McGlade handed me his cell phone, already queued up to his URL. Going against the little voice inside that warned me not to, I read the entry anyway.
They call me the Cowboy. Search for me and my content on darknet. I collect teeth. I also collect people. Here’s someone I recently picked up. I’m in Nebraska. Catch me if you can.
Then there was a link to Instagram. I followed the link and…
My breath caught.
The picture was a little out of focus, but it was of a man in a bed, his body swaddled in bandages.
The man’s eyes were closed. The bandages were bloody.
But it looked like Herb.
It looked a lot like Herb.
“Is this real?” I asked, my voice low.
“A friend who works CGI for Hollywood took a look. She said it didn’t appear altered in any way. No Photoshop.”
I squinted at the face. “Maybe it’s just someone who looks like him.”
“That was my first thought. Or maybe it is Herb, but he’s dead. Doesn’t make sense to put bandages on a dead guy, though. And keep looking. There’s something else.”
I continued to study the pic. This wasn’t a hospital. The bed looked like a dirty cot. The man who might be Herb had beads of sweat on his forehead.
“Dead men don’t perspire,” I said.
“They don’t need handcuffs, either.”
I checked his hands, and there was indeed a cuff on his right wrist, linking him to someone else.
Someone not pictured, except for half of his hand.
A hand with a butterfly tattoo.
“Your buddy, Tequila,” Harry said. “He has a butterfly tattoo.”
“Yeah.”
“Does that tattoo match?”
I nodded, my stomach clenching into a big, twisted fist.

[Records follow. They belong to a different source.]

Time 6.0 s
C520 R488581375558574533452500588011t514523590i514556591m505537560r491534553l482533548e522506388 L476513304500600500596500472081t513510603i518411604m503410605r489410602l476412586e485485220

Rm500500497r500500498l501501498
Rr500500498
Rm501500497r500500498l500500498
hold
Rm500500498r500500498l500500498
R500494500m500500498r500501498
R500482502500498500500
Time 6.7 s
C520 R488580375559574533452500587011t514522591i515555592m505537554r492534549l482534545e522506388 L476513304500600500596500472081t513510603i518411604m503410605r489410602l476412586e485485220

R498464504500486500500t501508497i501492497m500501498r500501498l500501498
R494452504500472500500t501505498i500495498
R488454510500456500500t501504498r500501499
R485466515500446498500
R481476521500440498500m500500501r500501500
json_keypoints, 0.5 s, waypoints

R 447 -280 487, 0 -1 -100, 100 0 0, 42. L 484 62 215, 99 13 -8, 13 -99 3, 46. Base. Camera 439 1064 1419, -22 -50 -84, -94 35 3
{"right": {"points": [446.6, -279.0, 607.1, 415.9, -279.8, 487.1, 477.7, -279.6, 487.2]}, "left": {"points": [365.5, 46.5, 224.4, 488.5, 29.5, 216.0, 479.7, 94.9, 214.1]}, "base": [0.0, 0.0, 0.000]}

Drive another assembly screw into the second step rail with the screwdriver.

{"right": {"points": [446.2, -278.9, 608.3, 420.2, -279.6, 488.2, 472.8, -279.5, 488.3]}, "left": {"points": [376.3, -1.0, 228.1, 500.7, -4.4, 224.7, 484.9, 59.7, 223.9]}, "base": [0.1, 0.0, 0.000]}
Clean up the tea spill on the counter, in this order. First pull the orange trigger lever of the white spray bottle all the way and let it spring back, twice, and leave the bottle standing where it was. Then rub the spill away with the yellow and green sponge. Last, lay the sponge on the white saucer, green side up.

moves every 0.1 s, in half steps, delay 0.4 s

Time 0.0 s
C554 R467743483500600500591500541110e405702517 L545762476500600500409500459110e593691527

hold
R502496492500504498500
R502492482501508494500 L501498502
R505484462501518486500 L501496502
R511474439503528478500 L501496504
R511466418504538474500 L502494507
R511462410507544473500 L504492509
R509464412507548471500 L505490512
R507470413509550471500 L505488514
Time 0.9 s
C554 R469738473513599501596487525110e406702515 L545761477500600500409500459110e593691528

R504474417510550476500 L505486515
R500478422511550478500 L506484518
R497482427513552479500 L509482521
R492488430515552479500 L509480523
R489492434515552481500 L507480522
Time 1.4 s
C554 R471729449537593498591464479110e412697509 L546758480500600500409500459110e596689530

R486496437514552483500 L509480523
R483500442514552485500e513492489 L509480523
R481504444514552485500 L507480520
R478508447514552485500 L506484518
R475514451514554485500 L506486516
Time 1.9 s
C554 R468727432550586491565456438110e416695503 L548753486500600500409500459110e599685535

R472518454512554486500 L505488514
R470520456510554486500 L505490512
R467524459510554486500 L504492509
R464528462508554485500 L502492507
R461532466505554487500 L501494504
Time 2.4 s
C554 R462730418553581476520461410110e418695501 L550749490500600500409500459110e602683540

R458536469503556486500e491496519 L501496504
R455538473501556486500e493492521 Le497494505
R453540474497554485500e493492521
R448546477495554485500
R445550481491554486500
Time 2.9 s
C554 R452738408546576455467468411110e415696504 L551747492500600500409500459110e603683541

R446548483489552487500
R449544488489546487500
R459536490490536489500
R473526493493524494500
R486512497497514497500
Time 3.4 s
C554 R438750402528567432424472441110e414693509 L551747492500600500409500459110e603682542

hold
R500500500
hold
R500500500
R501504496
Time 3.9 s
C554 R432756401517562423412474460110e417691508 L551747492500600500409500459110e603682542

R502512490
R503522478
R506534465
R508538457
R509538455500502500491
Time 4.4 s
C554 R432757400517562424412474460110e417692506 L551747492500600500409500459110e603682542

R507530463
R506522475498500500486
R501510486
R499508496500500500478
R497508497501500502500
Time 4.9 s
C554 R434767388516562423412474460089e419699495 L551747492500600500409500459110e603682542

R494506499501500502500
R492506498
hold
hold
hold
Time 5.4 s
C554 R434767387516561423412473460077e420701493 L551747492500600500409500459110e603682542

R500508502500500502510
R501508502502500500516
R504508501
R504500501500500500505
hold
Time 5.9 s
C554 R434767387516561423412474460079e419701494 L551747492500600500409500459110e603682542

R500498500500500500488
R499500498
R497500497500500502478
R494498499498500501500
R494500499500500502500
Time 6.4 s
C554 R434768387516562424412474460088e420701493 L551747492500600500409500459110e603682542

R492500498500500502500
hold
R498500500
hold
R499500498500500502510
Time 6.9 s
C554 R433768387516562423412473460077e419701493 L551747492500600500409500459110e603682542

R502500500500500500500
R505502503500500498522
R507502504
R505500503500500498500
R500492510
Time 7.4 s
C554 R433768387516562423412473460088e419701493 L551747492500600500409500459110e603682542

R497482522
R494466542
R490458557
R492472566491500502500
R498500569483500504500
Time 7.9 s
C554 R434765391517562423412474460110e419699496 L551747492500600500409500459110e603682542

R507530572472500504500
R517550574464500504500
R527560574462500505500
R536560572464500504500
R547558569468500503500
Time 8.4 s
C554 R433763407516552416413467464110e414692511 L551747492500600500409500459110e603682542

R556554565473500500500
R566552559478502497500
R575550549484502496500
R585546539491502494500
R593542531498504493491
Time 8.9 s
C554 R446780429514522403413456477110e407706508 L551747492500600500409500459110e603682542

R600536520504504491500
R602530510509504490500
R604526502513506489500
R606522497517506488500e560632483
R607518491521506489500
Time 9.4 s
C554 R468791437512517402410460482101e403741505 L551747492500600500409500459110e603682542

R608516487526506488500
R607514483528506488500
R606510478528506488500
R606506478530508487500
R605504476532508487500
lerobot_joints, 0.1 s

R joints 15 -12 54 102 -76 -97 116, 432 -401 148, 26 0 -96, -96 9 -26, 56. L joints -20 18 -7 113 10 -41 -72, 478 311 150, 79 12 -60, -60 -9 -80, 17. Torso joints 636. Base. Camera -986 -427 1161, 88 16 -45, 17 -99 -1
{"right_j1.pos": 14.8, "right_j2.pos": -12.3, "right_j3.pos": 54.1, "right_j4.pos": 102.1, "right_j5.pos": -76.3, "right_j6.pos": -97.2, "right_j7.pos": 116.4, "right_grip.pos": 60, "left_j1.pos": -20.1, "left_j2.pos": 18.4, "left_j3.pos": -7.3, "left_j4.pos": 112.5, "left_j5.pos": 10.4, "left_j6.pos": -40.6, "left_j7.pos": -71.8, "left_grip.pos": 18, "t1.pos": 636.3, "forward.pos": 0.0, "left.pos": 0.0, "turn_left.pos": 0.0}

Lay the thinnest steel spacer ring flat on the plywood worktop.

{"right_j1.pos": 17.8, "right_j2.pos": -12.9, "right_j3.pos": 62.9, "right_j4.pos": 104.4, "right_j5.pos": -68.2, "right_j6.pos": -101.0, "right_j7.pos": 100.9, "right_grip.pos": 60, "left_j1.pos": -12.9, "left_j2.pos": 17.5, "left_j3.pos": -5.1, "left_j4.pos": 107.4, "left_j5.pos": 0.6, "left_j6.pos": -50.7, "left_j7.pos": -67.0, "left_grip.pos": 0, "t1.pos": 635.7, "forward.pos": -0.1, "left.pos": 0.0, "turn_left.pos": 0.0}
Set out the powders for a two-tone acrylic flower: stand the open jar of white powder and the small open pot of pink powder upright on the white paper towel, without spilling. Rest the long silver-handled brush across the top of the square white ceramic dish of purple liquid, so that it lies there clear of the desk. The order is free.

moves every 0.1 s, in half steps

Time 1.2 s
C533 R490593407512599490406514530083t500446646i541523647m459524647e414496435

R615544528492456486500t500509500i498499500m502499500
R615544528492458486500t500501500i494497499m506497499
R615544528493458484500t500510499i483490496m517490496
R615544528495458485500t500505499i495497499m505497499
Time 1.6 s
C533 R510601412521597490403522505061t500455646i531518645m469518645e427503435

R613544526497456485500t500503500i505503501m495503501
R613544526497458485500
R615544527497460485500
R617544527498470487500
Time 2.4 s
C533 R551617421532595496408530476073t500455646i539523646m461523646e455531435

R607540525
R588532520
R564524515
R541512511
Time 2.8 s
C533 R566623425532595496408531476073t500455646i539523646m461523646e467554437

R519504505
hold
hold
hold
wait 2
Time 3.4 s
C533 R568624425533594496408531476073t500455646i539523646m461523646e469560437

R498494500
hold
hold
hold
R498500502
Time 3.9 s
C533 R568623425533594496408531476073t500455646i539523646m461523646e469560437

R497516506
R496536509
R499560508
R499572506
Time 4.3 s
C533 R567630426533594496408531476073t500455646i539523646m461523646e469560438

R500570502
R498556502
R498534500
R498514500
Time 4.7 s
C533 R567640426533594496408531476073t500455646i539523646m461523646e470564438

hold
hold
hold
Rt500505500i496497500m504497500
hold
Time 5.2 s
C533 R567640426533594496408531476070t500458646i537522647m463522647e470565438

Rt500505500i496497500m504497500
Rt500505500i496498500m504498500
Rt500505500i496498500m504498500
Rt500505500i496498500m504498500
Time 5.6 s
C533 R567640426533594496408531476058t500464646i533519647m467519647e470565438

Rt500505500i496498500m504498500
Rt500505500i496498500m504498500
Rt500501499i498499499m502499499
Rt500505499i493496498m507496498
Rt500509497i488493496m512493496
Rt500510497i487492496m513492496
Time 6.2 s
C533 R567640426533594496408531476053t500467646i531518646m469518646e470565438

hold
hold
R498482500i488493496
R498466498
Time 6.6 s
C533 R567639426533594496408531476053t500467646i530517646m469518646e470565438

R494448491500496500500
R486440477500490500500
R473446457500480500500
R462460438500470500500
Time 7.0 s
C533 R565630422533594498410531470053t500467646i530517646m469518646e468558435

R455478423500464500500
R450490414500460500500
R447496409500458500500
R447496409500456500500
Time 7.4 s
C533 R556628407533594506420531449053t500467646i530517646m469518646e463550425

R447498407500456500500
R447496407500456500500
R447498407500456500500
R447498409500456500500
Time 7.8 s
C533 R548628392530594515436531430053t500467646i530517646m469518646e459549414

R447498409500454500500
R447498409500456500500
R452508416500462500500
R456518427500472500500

“I’ve done some research. I can fill you in on the way to Nebraska. Drop the kid off with Mom, grab Phin, and we—”
“Phin isn’t coming with,” I interrupted. “He’s still recuperating.”
“Jack, I think this is more than just this Cowboy asshole. I’ve put some hours in on this. I think there are human traffickers, operating out of the Plains states. We’re going to need help.”
“We’re in America, McGlade. When we find Herb and Tequila, we’ll bring in the authorities.”
“We? So you’re in?”
I’d thought there was nothing that could force me back into the game. But this was the only thing that could.
Herb. Jesus. Baja was over half a year ago.
We’d left him there. We’d left him for dead, and all this time…
“Of course I’m in.” I checked the time on Harry’s phone. “I need about an hour to pack and make up some lie to tell my husband.”
“Say you’re leaving him for another woman. That would be hot.”
McGlade, unhelpful as usual.
“He’ll be suspicious if I bring my gun,” I said, thinking out loud.
“I got plenty of guns. And if you don’t like any of them, we can buy you a gun on the road.” He grinned, his smile as wide as a zebra’s ass. “As you said; we’re in America.”
SOMEWHERE, SOMETIME AGO
HERB
It was impossible for Herb Benedict to know how much time had passed since he awoke in captivity. His beard was as long as his index finger, and he was notoriously slow at growing facial hair. What did that mean? Three months? More?
The bullet wounds in his chest, still swollen and tender to the touch, had scarred over. Healing was a slow, painful process. His only medicine had been antibiotics, and he’d run a high fever for weeks. Infections, for sure. Also a gamut of other diseases, which spread easily and quickly in the underground jail that had served as his rehab facility.